Expanding Treatment Alternatives in the Management of Acute Pain
The addition of SEGLENTIS as an alternative treatment option could potentially aid physicians in balancing effective acute pain management and risk-mitigation by employing a multimodal approach. Dr. Eugene R. Viscusi, Phase 3 trial clinical investigator and Vice Chair of Pain Management at Thomas Jefferson University said, “Now that multimodal analgesia has become the standard for acute pain treatment, we are excited that the results of this study demonstrate that SEGLENTIS is efficacious and safe in its unique co-crystal combination of tramadol hydrochloride and celecoxib. This novel multimodal form of analgesia may be an important alternative option for treating appropriate adults with certain types of acute pain.”

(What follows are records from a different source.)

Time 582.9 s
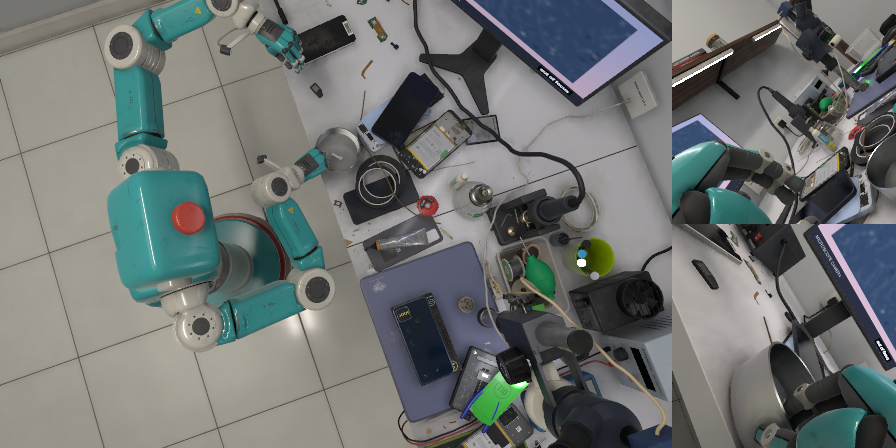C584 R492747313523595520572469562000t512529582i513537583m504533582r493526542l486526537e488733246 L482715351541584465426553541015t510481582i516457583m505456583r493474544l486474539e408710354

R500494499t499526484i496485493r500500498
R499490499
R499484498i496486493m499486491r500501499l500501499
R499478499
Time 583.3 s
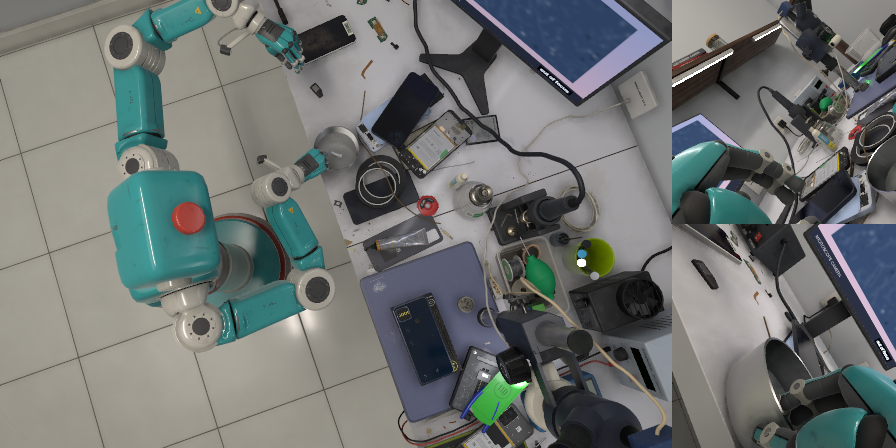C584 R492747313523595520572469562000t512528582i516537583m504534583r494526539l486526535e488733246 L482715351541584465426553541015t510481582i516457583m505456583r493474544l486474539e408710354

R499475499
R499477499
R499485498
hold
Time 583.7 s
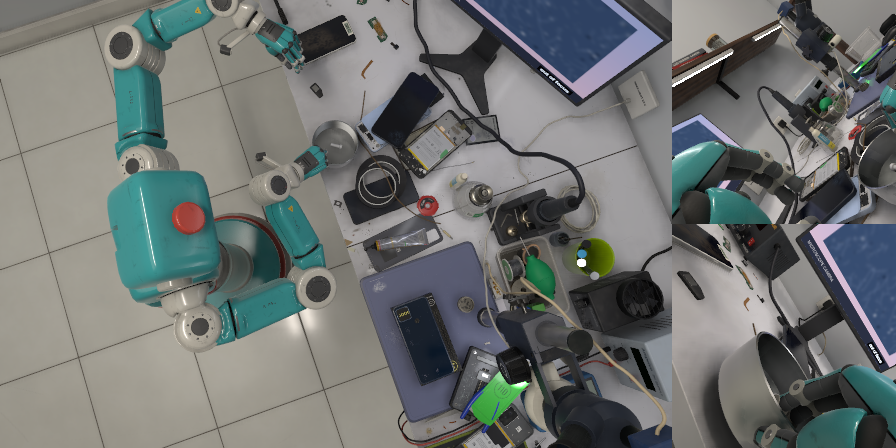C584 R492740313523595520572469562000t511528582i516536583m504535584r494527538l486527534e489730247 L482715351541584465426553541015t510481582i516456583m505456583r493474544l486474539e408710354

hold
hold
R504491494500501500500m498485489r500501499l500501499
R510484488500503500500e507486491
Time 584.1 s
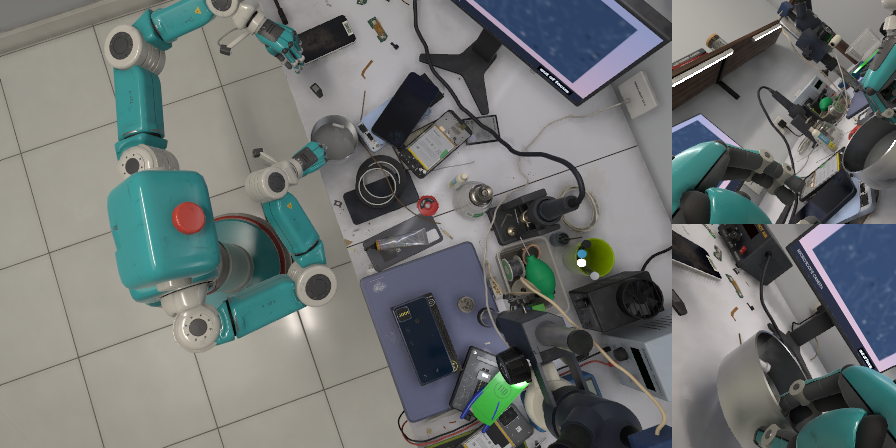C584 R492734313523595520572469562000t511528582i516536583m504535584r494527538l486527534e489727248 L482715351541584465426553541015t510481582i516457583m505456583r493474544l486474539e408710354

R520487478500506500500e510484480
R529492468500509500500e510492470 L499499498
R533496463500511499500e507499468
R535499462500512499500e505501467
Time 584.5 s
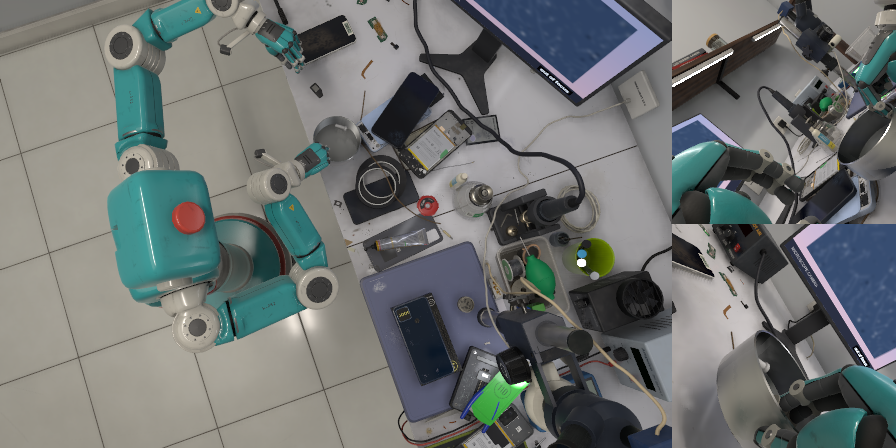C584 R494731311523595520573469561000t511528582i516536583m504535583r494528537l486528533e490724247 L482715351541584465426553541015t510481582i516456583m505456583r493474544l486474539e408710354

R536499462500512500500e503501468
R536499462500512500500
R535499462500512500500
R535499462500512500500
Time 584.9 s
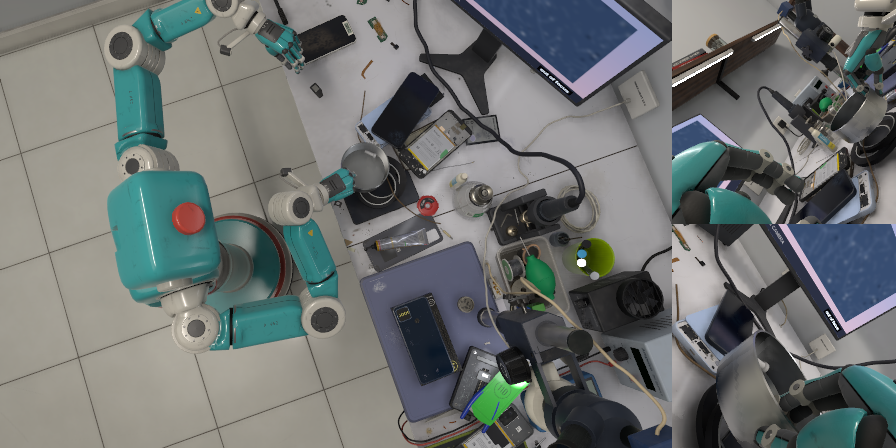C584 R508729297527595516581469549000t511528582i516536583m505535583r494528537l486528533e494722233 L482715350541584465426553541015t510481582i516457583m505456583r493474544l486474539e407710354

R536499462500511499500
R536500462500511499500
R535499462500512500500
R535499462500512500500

Kowa’s Commitment to Responsible Opioid Use
SEGLENTIS is now available for prescribing in the United States and is subject to the FDA- approved Opioid Analgesic REMS which aims to provide HCP education on the risks of opioid use. Kowa Pharmaceuticals America, Inc. is also implementing other measures to encourage safe and appropriate use of the medication. “We believe SEGLENTIS offers physicians an important alternative treatment option for acute pain by providing effective pain relief via a multimodal approach that is in line with CDC recommendations on reducing daily MMEs of opioids prescribed, and using those opioids at the lowest effective dose possible,” said Craig A. Sponseller, MD, Chief Medical Officer of Kowa Pharmaceuticals America, Inc. “To support the responsible commercialization of SEGLENTIS, and as part of our commitment to patients and healthcare providers, Kowa will be continuously listening to and securing feedback from physicians and patients in the community to understand how we can best support them and help shape our ongoing efforts to foster responsible use of SEGLENTIS.”